On September 12, 2011, Compression Technology Solutions LLC (“CTS”) filed a patent infringement lawsuit against a group of companies, consisting of Quantum, CA., Inc., EMC Corporation, Hewlett-Packard Company, International Business Machines Corp., NetApp, Inc. and Quest Software, Inc., in the U.S. District Court in the Eastern District of Missouri, alleging that certain unspecified products of the defendants, characterized as “deduplication software systems,” and, in the case of Quantum, including Quantum’s “DXi Series Deduplication software,” fall within the scope of patent 5,414,650. CTS is seeking injunctive relief, as well as the recovery of monetary damages, including treble damages for willful infringement. We do not believe we infringe the CTS patent; we believe that the CTS patent is invalid, and we intend to defend ourselves vigorously. In April 2012, our motion to transfer venue was granted and the lawsuit was transferred to the U.S. District Court in the Northern District of California. Due to the inherent uncertainty of litigation, we cannot identify probable or estimable damages related to the lawsuit.

Indemnifications

We have certain financial guarantees, both express and implied, related to product liability and potential infringement of intellectual property. Other than certain product liabilities recorded as of March 31, 2012 and 2011, we did not record a liability associated with these guarantees, as we have little or no history of costs associated with such indemnification requirements. Contingent liabilities associated with product liability may be mitigated by insurance coverage that we maintain.

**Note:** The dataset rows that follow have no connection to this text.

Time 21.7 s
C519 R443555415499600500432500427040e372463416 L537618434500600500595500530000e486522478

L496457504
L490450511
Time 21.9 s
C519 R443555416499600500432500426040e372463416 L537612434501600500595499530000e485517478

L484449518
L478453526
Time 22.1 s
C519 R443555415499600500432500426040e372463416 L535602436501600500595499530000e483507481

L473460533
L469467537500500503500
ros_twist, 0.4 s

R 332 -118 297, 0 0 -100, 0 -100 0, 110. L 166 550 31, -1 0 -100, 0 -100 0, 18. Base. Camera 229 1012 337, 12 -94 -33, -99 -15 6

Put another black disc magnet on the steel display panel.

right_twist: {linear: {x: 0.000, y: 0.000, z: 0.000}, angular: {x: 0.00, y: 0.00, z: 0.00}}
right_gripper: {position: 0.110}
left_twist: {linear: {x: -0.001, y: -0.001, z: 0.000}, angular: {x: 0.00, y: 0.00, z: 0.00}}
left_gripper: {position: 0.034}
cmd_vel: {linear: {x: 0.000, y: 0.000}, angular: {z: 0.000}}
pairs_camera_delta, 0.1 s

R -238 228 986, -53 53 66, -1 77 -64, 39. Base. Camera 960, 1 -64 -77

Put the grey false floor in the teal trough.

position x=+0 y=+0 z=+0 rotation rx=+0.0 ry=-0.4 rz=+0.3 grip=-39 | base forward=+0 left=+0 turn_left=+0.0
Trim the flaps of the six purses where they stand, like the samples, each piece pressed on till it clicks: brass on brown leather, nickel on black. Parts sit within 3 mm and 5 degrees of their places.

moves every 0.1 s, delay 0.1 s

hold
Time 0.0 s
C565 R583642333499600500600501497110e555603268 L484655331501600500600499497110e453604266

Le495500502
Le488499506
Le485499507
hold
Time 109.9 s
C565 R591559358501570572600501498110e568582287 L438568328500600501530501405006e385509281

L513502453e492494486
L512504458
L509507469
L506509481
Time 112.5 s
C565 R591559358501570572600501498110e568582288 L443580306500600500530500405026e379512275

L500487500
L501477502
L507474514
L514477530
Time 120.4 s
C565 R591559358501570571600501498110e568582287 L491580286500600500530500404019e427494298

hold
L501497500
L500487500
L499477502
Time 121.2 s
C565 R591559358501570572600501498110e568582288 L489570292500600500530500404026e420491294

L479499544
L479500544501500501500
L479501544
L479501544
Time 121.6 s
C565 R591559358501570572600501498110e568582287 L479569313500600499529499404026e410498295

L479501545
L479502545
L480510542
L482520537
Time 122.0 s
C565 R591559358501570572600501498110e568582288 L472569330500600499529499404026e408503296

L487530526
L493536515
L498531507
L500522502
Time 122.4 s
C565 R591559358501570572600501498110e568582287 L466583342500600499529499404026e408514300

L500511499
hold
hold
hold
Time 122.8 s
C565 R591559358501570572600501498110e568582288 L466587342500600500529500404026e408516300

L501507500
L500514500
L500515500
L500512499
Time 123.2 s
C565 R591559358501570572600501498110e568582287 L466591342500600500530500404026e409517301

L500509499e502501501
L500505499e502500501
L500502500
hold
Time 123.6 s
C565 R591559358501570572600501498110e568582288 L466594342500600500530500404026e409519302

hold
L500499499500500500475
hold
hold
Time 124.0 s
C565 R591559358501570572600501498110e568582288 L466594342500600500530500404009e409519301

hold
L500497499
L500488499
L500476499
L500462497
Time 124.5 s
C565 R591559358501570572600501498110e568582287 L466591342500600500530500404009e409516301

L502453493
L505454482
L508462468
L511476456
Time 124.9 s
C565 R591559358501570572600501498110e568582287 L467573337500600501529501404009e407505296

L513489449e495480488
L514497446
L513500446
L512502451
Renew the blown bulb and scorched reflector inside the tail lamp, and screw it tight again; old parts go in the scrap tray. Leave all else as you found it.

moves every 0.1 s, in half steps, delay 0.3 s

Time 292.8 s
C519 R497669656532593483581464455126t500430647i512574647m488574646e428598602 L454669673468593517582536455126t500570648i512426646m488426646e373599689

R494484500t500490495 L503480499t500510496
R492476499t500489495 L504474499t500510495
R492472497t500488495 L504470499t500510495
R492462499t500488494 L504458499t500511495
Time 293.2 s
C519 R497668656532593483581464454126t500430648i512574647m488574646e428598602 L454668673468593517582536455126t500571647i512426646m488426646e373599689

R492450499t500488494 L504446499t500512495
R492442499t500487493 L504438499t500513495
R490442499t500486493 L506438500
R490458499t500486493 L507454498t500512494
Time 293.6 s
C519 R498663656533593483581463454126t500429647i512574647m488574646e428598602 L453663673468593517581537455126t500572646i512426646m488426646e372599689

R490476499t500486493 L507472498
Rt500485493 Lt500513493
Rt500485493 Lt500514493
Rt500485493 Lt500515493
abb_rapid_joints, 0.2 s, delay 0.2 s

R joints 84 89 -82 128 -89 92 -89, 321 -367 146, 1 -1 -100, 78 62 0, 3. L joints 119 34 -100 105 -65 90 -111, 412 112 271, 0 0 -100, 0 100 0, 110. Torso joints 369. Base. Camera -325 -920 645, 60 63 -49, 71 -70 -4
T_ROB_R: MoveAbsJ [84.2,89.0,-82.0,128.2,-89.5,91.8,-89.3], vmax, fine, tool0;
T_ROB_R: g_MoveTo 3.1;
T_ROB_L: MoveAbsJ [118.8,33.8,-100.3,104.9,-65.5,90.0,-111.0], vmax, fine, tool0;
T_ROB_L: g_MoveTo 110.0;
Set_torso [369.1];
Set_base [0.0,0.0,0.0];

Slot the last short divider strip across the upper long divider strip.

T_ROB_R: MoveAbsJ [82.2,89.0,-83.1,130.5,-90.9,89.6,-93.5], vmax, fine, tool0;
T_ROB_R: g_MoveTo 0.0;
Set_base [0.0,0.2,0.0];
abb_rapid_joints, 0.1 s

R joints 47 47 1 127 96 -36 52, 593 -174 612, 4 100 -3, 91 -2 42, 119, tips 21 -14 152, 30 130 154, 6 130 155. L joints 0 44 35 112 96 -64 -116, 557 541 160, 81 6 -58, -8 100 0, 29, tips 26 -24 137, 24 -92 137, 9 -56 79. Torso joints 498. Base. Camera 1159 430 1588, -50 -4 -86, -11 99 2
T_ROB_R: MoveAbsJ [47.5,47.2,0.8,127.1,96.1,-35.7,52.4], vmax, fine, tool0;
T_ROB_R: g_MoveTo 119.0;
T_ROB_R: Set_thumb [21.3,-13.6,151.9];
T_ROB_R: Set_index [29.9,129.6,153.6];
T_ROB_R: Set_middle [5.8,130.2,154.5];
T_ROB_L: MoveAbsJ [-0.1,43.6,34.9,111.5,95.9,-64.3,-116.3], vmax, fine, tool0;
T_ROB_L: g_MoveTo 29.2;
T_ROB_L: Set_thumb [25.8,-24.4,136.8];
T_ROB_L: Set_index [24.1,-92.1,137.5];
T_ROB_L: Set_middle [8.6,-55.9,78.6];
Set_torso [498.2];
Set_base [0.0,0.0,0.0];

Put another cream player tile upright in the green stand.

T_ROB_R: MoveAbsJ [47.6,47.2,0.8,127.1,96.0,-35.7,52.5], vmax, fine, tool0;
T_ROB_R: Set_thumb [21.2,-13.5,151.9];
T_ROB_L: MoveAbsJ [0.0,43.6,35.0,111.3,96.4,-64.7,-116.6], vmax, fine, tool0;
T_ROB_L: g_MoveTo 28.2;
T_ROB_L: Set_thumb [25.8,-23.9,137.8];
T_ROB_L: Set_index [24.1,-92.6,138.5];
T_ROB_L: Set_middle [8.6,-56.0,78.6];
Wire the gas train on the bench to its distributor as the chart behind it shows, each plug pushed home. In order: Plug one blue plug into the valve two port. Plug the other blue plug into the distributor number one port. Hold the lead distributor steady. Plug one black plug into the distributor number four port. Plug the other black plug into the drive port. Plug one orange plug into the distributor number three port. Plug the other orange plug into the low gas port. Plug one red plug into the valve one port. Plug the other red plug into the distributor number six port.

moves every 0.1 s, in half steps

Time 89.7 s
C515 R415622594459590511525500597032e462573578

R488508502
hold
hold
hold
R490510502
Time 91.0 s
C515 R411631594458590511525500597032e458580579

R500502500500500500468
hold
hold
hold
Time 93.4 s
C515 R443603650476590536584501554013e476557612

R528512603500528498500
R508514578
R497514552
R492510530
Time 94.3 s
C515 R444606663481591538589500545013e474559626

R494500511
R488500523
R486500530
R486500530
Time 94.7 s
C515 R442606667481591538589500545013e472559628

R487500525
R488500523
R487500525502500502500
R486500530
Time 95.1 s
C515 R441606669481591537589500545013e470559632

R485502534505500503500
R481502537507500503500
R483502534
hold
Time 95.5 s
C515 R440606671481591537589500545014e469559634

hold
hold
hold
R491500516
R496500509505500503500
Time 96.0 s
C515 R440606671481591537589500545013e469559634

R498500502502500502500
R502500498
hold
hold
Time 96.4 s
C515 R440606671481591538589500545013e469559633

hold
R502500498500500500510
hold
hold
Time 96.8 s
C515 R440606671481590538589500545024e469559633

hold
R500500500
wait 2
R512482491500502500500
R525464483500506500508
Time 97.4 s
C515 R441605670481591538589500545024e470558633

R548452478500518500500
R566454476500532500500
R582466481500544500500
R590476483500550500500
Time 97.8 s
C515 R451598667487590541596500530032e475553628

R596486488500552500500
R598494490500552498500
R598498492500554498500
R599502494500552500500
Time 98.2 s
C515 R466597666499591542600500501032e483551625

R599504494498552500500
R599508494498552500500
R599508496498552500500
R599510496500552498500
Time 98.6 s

In the normal course of business to facilitate transactions of our services and products, we indemnify certain parties with respect to certain matters. We have agreed to hold certain parties harmless against losses arising from a breach of representations or covenants, or out of intellectual property infringement or other claims made against certain parties. These agreements may limit the time within which an indemnification claim can be made and the amount of the claim. In addition, we have entered into indemnification agreements with our officers and directors, and our bylaws contain similar indemnification obligations to our agents.

It is not possible to determine the maximum potential amount under these indemnification agreements due to the limited history of our indemnification claims and the unique facts and circumstances involved in each particular agreement. Historically, payments made by us under these agreements have not had a material impact on our operating results, financial position or cash flows.